347 F. Supp. 2d 1223, 2003 WL 23929843
CourtDistrict Court, M.D. Florida
DecidedDecember 3, 2003
Docket6:02CV828-ORL-31-KRS
StatusPublished

This text of 347 F. Supp. 2d 1223 (Koziara v. City of Casselberry) is published on Counsel Stack Legal Research, covering District Court, M.D. Florida primary law. Counsel Stack provides free access to over 12 million legal documents including statutes, case law, regulations, and constitutions.

Bluebook
Koziara v. City of Casselberry, 347 F. Supp. 2d 1223, 2003 WL 23929843 (M.D. Fla. 2003).

Opinion

ORDER

PRESNELL, District Judge.

This case is before the Court on Plaintiffs Motion for Summary Judgment (Doc. 45), Defendant’s Motion for Summary Judgment (Doc. 46), Plaintiffs response (Doc. 48), and Defendant’s response (Doc. 49).
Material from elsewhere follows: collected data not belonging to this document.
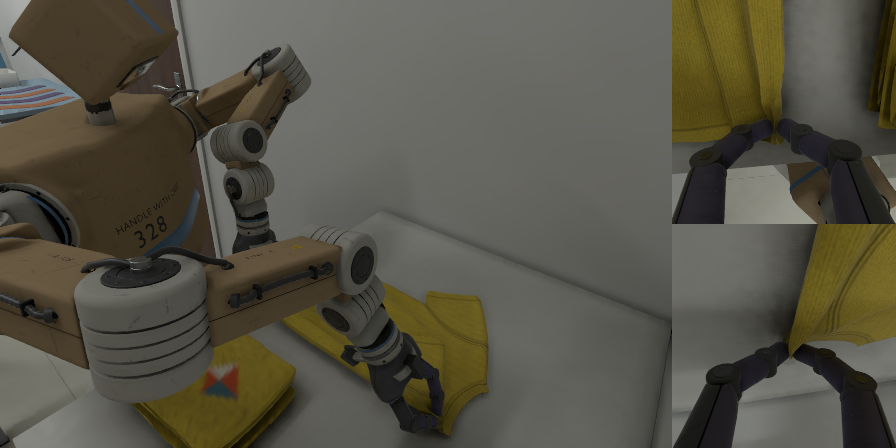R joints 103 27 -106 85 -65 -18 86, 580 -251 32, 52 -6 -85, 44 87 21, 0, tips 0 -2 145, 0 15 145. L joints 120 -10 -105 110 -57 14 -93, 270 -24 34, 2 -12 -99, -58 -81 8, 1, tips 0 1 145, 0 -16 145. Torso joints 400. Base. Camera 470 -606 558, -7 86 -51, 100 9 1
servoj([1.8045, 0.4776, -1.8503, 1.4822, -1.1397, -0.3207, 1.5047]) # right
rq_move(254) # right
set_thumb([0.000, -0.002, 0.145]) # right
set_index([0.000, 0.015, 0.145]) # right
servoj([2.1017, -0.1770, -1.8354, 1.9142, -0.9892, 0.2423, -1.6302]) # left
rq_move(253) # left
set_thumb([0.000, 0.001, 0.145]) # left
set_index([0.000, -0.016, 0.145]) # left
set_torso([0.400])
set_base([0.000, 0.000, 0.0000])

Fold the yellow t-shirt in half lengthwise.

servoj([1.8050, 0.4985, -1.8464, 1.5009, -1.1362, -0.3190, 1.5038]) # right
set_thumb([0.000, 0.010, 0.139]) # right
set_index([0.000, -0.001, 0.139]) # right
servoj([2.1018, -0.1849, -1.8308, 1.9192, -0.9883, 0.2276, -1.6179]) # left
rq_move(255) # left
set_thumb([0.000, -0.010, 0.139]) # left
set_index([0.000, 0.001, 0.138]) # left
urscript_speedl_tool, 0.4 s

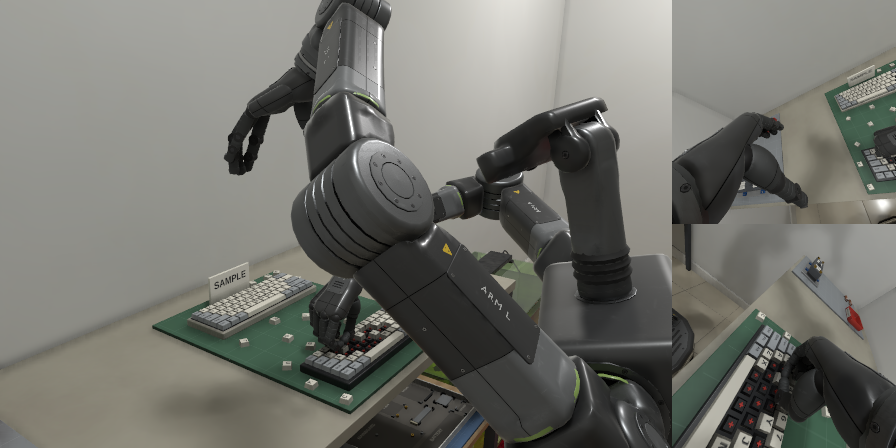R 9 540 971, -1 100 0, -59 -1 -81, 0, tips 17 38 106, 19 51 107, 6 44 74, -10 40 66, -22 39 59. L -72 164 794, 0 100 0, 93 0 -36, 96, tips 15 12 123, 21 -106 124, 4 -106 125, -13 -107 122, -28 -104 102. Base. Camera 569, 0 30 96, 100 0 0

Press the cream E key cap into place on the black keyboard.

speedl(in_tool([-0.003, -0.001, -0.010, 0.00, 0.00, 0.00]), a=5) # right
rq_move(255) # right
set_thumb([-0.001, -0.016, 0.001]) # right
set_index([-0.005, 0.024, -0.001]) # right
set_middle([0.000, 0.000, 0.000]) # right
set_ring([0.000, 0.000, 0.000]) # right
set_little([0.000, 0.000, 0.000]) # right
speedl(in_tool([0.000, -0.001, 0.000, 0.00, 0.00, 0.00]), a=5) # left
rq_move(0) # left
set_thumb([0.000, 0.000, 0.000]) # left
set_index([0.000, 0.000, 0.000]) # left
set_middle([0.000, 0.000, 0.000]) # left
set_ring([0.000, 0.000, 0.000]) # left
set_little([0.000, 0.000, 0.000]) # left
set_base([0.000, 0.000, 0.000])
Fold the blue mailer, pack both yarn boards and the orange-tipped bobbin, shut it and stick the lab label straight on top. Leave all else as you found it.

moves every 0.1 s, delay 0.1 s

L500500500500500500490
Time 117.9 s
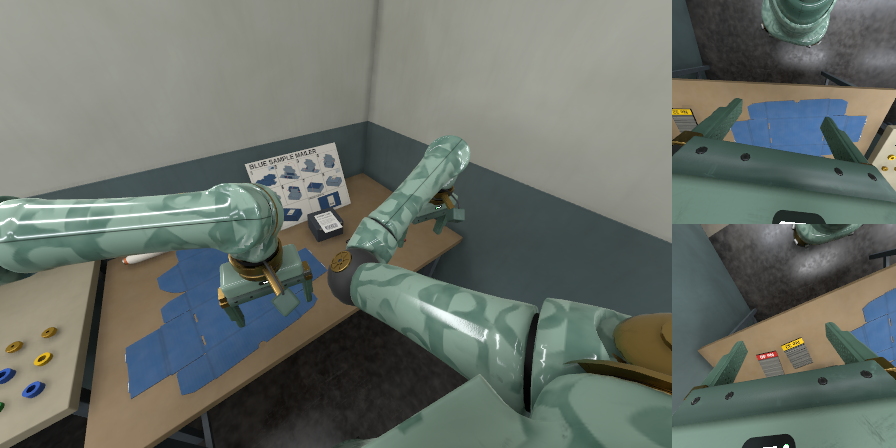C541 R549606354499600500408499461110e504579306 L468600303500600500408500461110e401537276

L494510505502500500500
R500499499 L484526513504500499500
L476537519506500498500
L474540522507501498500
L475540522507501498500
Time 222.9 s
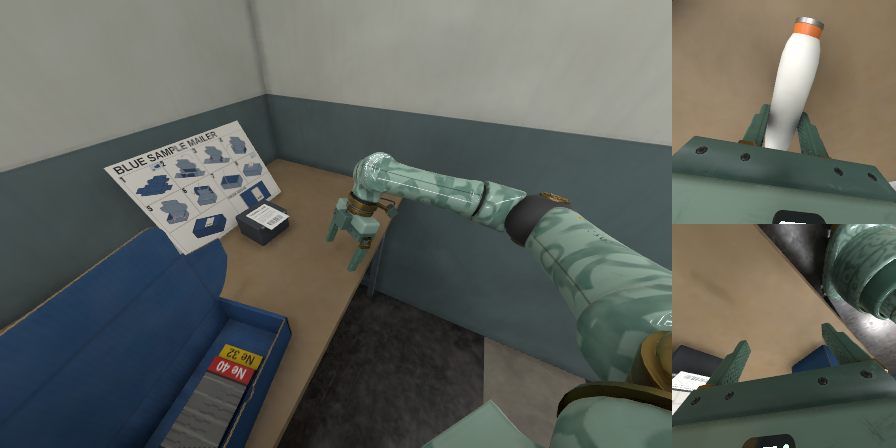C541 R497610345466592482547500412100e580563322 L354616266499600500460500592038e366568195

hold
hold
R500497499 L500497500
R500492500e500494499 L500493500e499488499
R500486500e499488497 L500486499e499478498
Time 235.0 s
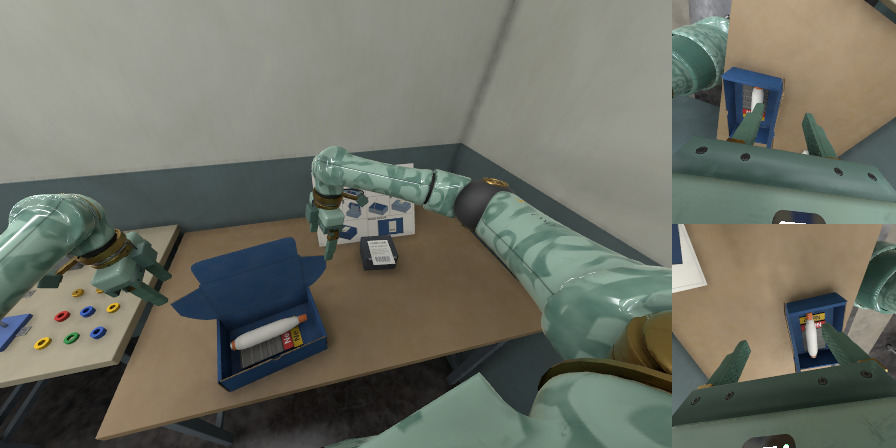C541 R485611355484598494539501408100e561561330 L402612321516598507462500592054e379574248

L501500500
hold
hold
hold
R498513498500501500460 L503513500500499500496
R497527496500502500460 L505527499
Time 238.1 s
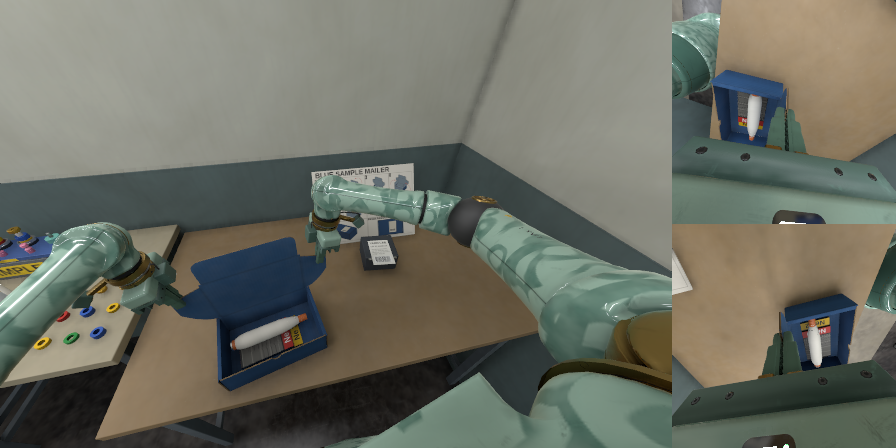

The Court held a hearing on November 17, 2003. Upon careful consideration of the applicable law, the Court DENIES Plaintiffs Motion for Summary Judgment (Doc. 45); GRANTS Defendant’s Motion for Summary Judgment (Doc. 46); and DISMISSES this case for lack of a subject-matter jurisdiction.

I. Background

On January 31, 2001, Defendant, City of Casselberry, Florida (“City”) revoked an adult entertainment license it issued to Seminole Entertainment, Inc., (“Rachel’s”). Before then, Rachel’s operated as an erotic dance club in the City, and Plaintiff, Pauline Koziara (“Koziara”), performed there as an erotic dancer. While Rachel’s license was revoked, Koziara could not perform at Rachel’s. She did, however, continue to perform elsewhere, and she does not allege that she suffered any economic loss. Furthermore, Rachel’s has recently obtained another adult entertainment license, and Koziara again performs there.

Soon after the City revoked Rachel’s adult entertainment license, Rachel’s pursued state-court judicial review of the City’s decision to revoke the license. 1 Later, on July 22, 2002, Rachel’s and Koziara jointly filed the instant case. On account of the earlier proceedings, the Court entered summary judgment against Rachel’s, finding that its claims were barred by the doctrine of res judicata. (Doc. 34). Ko-ziara’s claims remain pending in this Court.

In the instant case, Koziara challenges certain provisions of the City’s Adult Entertainment Code (“City Code”) as allegedly violative of the First, Fifth, and Fourteenth Amendments to the United States Constitution. Specifically, Koziara argues that:

A. [City Code Sections 14-92 and 14-93, which relate to suspension and revocation of adult entertainment licenses based on certain unlawful conduct,] violate due process and constitute an unconstitutional prior restraint (unchecked discretion) in violation of the First, Fifth, and Fourteenth Amendments to the United States Constitution.
B. Sections 14-92 and 14-93 do not further a substantial government interest and do not constitute the least-restrictive means to further the City’s interest, in violation of the First and Fourteenth Amendments to the United States Constitution. Further, [those Sections] and the revocation of Rachel’s adult entertainment license constitutes an unconstitutional prior restraint because same prohibits [sic] the presentation of entertainment that is protected by the First and Fourteenth Amendments to the United States Constitution and punishes the ownership of Rachel’s without *1227 establishing actual or constructive knowledge of criminal activity.
C. [The City’s] laws, Chapter 14, including Sections 14-92 and 14-93, constitute an unconstitutional prior restraint because they do not provide prompt judicial review or an automatic stay in a license revocation or suspension proceeding in violation of the First and Fourteenth Amendments to the United States Constitution.

Koziara seeks declaratory judgment that the City Code, in general, and Sections 14-92 and 14-93, in particular, are unconstitutional, and Koziara further requests a permanent injunction to prohibit enforcement of the City Code.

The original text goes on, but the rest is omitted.